Four Central Magnet School graduates will concentrate not on speed but accuracy when they compete in the Hemmings Motor News Great Race starting Saturday in San Antonio, Texas.
The Great Race website explains the driver and navigator team receive instructions showing every turn, speed change, stops and starts for the day with about 220 to 250 instructions per day.
Teams are judged on their ability to follow the course precisely with every second off the time costing a penalty point. They cannot use a GPS or computers.
Navigator Aaron Guthrie said the directions are “specific but somewhat vague” in the nine-day race finishing June 27 in Greeneville, S.C. Navigators must remain calm and give exact speeds.
“You worry about getting directions right,” Guthrie said. “It is stressful. It’s down to the second.”
Guthrie will join driver Jacob Hendrixson and navigators Matt Norman and Chris Johnson in the race. Their support team includes Sheriff’s School Resource Officer Sgt. Scott Culp at Central Magnet School and his wife, Jenny, a Central Magnet School history teacher, and mechanic Dean Holland and his wife, April, a Lascassas Elementary School teacher.
The team will ride in the 1953 Pontiac Chieftan nicknamed Bonnie, owned by their sponsor, the Stones River Region of the Antique Automobile Club of America.
This is the first year the team will be comprised of all Central Magnet graduates because they are all adults. Previously, Culp drove the Chieftan.
The team begins the race Saturday in San Antonio and will drive on back roads through Texas, Oklahoma, Missouri, Kentucky, West Virginia, Virginia, North Carolina and South Carolina until ending the race June 27 in Greenville, S.C. They will compete in the X Class for students.

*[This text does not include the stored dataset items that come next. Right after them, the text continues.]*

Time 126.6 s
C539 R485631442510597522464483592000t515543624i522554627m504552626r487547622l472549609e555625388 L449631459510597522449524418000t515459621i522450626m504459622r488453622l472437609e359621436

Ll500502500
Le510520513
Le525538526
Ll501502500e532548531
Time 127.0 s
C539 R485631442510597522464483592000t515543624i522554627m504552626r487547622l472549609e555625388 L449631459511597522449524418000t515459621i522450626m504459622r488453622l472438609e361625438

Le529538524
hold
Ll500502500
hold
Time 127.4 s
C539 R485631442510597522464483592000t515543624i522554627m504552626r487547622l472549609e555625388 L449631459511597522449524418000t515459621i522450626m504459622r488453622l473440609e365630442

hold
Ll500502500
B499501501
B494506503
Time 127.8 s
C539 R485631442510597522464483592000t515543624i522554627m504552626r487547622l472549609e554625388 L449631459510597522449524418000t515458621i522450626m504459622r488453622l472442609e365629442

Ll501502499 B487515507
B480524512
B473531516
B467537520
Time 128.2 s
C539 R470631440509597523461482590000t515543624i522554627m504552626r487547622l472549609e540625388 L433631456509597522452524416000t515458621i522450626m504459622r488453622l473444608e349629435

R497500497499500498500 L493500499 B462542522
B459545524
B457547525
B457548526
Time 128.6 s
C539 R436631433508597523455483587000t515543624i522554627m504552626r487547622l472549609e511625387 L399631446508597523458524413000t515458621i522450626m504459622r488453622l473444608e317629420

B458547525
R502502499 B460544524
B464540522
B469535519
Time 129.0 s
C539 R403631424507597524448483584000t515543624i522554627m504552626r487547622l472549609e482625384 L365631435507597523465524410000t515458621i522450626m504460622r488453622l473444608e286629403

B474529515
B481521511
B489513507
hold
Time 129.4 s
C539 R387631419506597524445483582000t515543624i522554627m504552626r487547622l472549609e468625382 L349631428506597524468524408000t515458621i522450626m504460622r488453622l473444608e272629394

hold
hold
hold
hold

Culp said the team stopped in Murfreesboro during their first race in 2017 and finished in second place. They captured first place in their class in 2019.
“My goal is to keep doing the race and have the Great Race come back through Murfreesboro,” Culp said.
Hendrixson, son of Sheriff’s Lt. Barry Hendrixson, will drive the Chieftan.
“My concern is over the concentration and maintaining the correct speed,” Hendrixson said.
The navigators will take turns guiding him.
Norman said the navigators’ main role will be to communicate and relay directions and exact speeds to Hendrixson while he concentrates on driving.
Jenny Culp teaches history at Central. She will use the race as an opportunity to showcase U.S. history to students.
Mechanic Dean Holland of Creative Carriage Works donates his time for the race. He travels with spare parts for the 1953 model Pontiac in case of mechanical problems.
“If you break down and you can’t fix it, you’re done,” Holland said. “My favorite thing is to go out in the parking lot at night and help other teams. I’ve actually saved a couple teams.”
Culp said Holland is creative. Because Pontiac parts are not available anymore, Holland fashions parts from other models.
Holland’s wife, April, who teaches first grade at Lascassas Elementary School, volunteers with her husband to collect the car numbers each day and relay the information to the announcer.
She likes how the students use math to compute the speeds.
“The strategies and formulas they use to navigate is intriguing to me,” April Holland said.
Guthrie worries the advent of self-driving cars will result in a decreased passion for classic and vintage cars among younger people. He hopes the race will inspire kids to be intrigued.
Their team will be one of two Rutherford County teams in the race.
Brothers Chuck Bugg and Kirk Bugg will drive their 1961 Nash Metropolitan for the first time in the Great Race’s rookie class. Chuck Bugg’s son, Thomas, and grandson, Luc, 14, flew in from Europe to travel as the support team.